Surya yang selalu mengenakan goggle dan backpack ketika sekolah, diajari sang kakek agar kalau diserang teman-temannya selalu mengatakan “aduh”, tapi ketika berdarah malah dia diam saja. Memang sedikit aneh kedengarannya apa yang diajarkan sang kakek. Di sekolah, Surya mempunyai teman perempuan, Supri yang selalu melindungi dirinya ketika diganggu teman-temannya. Supri yang cenderung bertindak seperti ibunya ini selalu bersama-sama dirinya dalam setiap kesempatan.

Saat itu, sang kakek juga selalu mencekoki Surya dengan segala macam film beladiri dan akhirnya menemukan sang idola ada di karakter Karate Mani (Gulshan Devaiah) yang berkaki satu, dan dalam video itu sanggup melawan 100 orang sekaligus berturut-turut.
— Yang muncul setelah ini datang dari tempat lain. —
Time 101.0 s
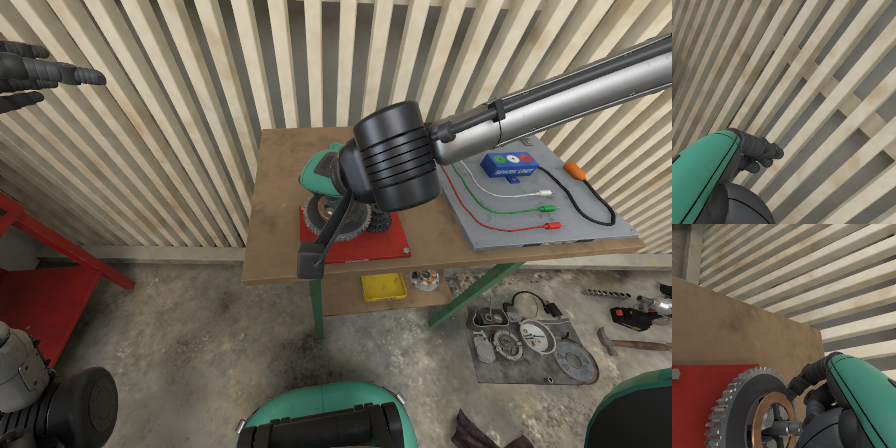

Menginjak remaja, Surya (Abhimanyu Dassani) tetap bertingkah polah seperti layaknya anak kecil, sementara Supri (Radhika Madan) menghilang begitu saja ditelan bumi sampai suatu ketika Surya bertemu kembali dengan idolanya dalam film, Mani yang ternyata mempertemukan dirinya lagi dengan Supri. Pertemuan itu tak membuat dirinya langsung bahagia, namun bersama dengan Supri, mereka harus membantu Mani merebut kalung liontin pusaka yang direbut saudara jahatnya, Jimmy.

Menarik menonton film ini, kita akan melihat banyak sekali referensi film beladiri era 70-an, juga film Bollywood di era yang sama. Penggunaan font dan warna bernuansa retro di setiap segmen membuat membuat memori tersendiri. “Mard Ko Dard Nahin Hota” juga dipenuhi tebaran klise-klise ala Bollywood masa silam seperti kekasih masa kecil yang terpisah, si kembar baik dan jahat, dan perburuan sebuah liontin.

Abhimanyu Dassani tampil baik dalam film perdananya kali ini, tampil lepas dan mampu memerankan karakter superhero-like yang tetap low profile dan tetap masih punya kekurangan. Dan memang kekurangannya hanya satu, Surya harus ditemani stok air minum yang banyak atau dia akan kolaps tiba-tiba. Selebihnya tak ada rasa takut sedikit pun, baik ketika mesti terkena tembakan atau patah tulang (sedikit mengingatkan kita akan karakter ‘Deadpool’ yang mempunyai kemampuan serupa, namun dengan look ala ‘Kick-Ass’).

Gulshan Devaiah juga tampil luar biasa dengan dua peran protagonis dan antagonis sekaligus yang dimainkannya. Dua karakter yang sangat berbeda secara tampilan fisik seolah tak tampak kelihatan kalau ini diperankan oleh orang yang sama.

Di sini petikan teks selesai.